2

I have a mutable class in Python which I would like to be able to "freeze", at that point its immutable, therefor can have a __hash__ function.

My concern is, will having the __hash__ function present will make Python behave strangely because it may check for the existence of a hash function.

I realize I could use a subclass that has a hash function, copy the class to a subtype. But I'm interested to know if having an optional hash function is supported by Python.

In the example below it works in basic cases (but may fail in others).

Note: This assumes you don't touch _var or _is_frozen directly and only use access methods.
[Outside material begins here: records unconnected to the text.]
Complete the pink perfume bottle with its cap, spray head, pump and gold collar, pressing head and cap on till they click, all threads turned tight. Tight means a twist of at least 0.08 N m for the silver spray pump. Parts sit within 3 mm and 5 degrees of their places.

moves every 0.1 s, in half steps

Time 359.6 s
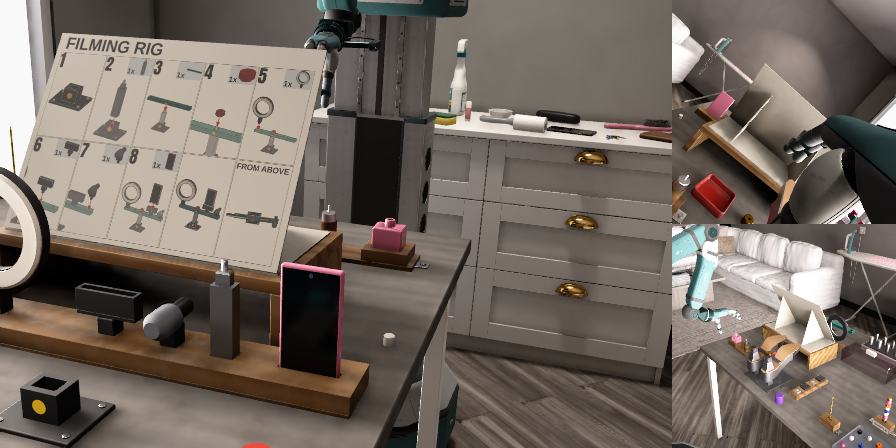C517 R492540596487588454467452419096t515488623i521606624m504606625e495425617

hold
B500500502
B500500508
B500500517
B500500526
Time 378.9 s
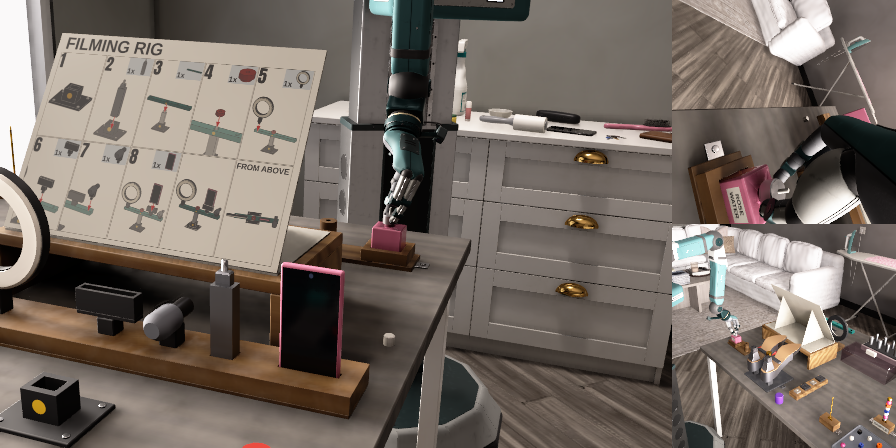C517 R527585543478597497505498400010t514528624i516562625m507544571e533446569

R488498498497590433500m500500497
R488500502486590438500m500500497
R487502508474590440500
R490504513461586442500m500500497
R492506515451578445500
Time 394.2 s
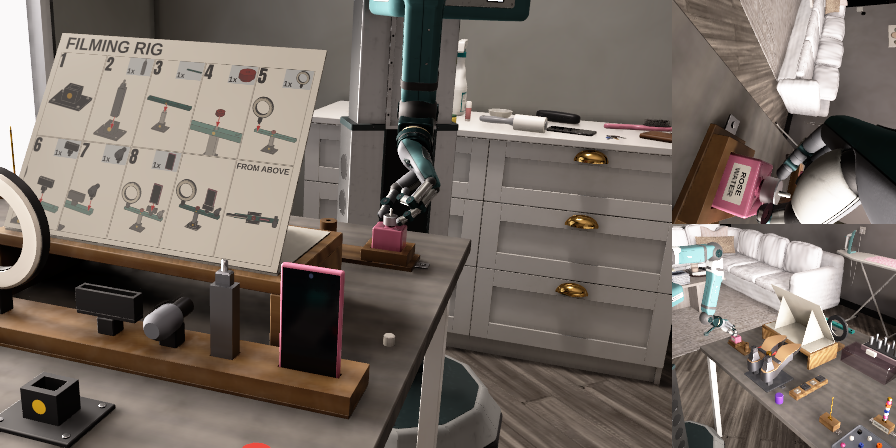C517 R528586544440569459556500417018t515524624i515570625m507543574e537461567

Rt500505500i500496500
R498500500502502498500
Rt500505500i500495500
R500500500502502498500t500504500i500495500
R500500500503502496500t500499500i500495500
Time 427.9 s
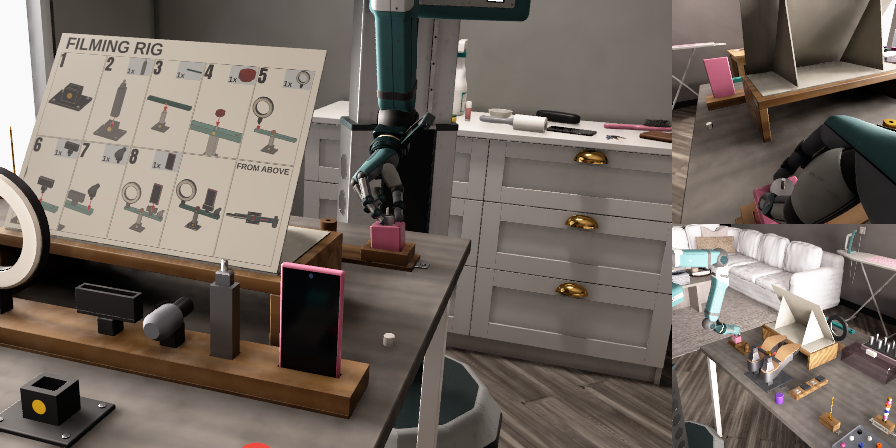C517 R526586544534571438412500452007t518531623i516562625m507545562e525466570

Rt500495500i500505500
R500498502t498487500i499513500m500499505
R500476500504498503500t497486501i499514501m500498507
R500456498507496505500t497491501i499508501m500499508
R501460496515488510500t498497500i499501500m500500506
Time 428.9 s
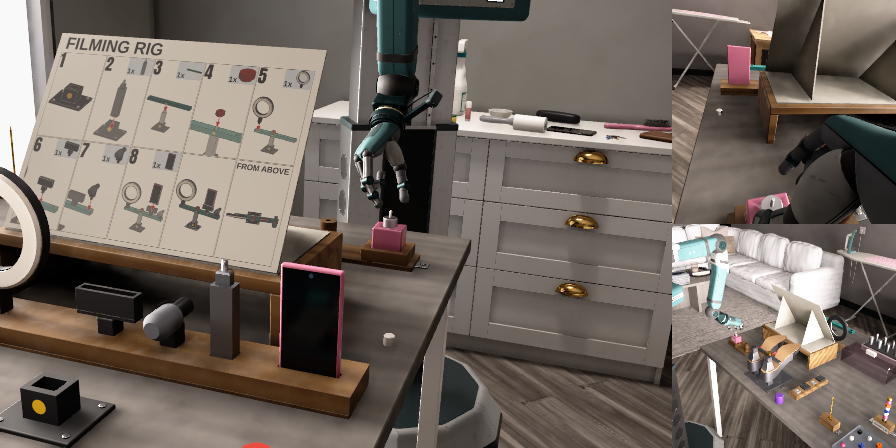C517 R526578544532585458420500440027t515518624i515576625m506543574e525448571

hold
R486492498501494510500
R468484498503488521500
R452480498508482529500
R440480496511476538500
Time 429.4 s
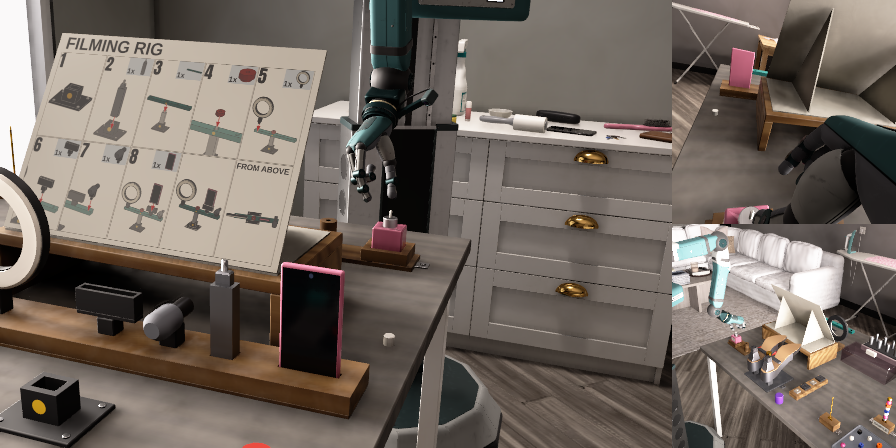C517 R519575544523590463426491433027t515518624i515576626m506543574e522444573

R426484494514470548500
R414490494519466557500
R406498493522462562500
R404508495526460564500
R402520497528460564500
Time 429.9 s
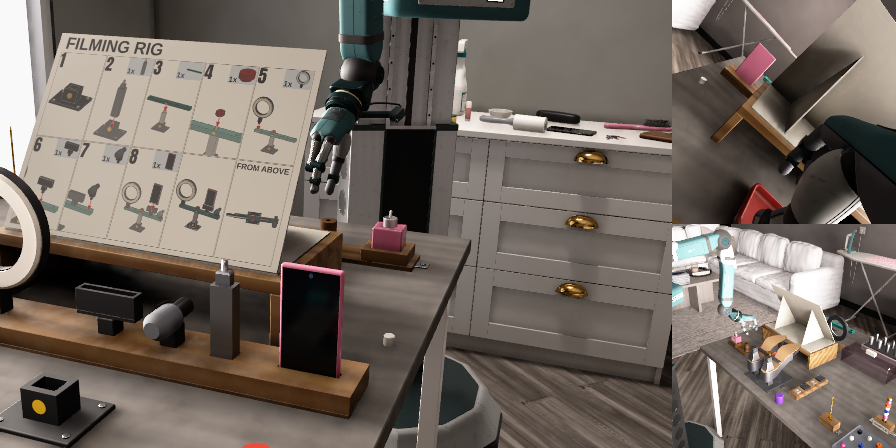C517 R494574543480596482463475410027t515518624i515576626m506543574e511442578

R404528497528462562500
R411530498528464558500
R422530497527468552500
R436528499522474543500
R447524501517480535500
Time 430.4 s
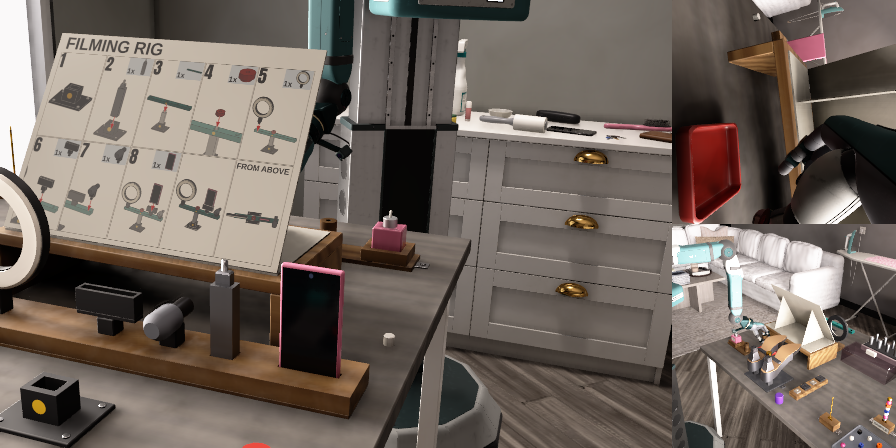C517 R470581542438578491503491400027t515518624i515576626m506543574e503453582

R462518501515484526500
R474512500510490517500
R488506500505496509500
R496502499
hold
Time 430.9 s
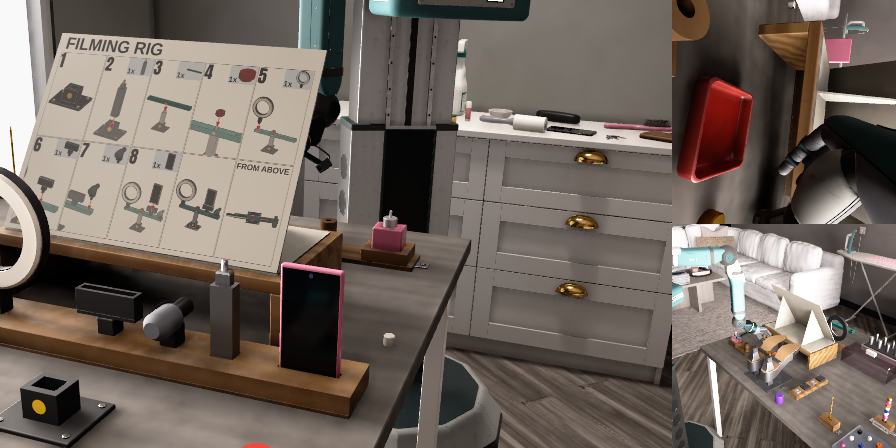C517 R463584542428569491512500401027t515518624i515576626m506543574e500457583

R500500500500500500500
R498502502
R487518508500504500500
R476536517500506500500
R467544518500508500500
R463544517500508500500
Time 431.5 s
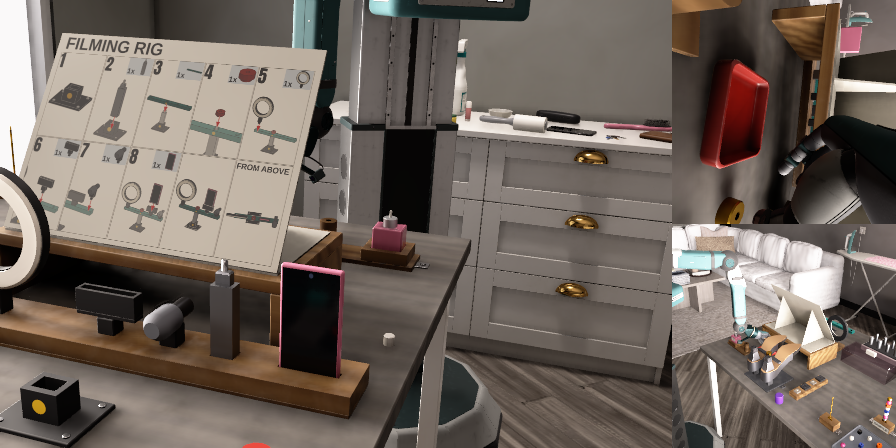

Note: its probably more Pythonic not to use this method and instead have a FrozenMyVar class, but Im curious if this can be considered to be supported in Python or not.

class MyVar:
    __slots__ = ("_var", "_is_frozen")

    def __init__(self, var):
        self._var = var
        self._is_frozen = False

    def freeze(self):
        self._is_frozen = True

    def __hash__(self):
        if not self._is_frozen:
            raise TypeError("%r not hashable (freeze first)" % type(self))
        return hash(self._var)

    def __eq__(self, other):
        try:
            return self.val == other.val
        except:
            return NotImplemented

    @property
    def var(self):
        return self._var

    @var.setter
    def var(self, value):
        if self._is_frozen:
            raise AttributeError("%r is frozen" % type(self))
        self._var = value


# ------------
# Verify Usage

v = MyVar(10)
v.var = 9

try:
    hash(v)
except:
    print("Hash fails on un-frozen instance")

v.freeze()

try:
    v.var = 11
except:
    print("Assignment fails on frozen instance")

print("Hash is", hash(v))

Adding a note on the real-world use-case, We have some linear math module with Vector/Matrix/Quaternion/Euler classes. In some cases we want to have for eg, a "set of matrices" or a "dict with vector keys". Its always possible to expand them into tuples but they take up more memory & loose their abilities to behave a our own math types - so the ability to freeze them is attractive.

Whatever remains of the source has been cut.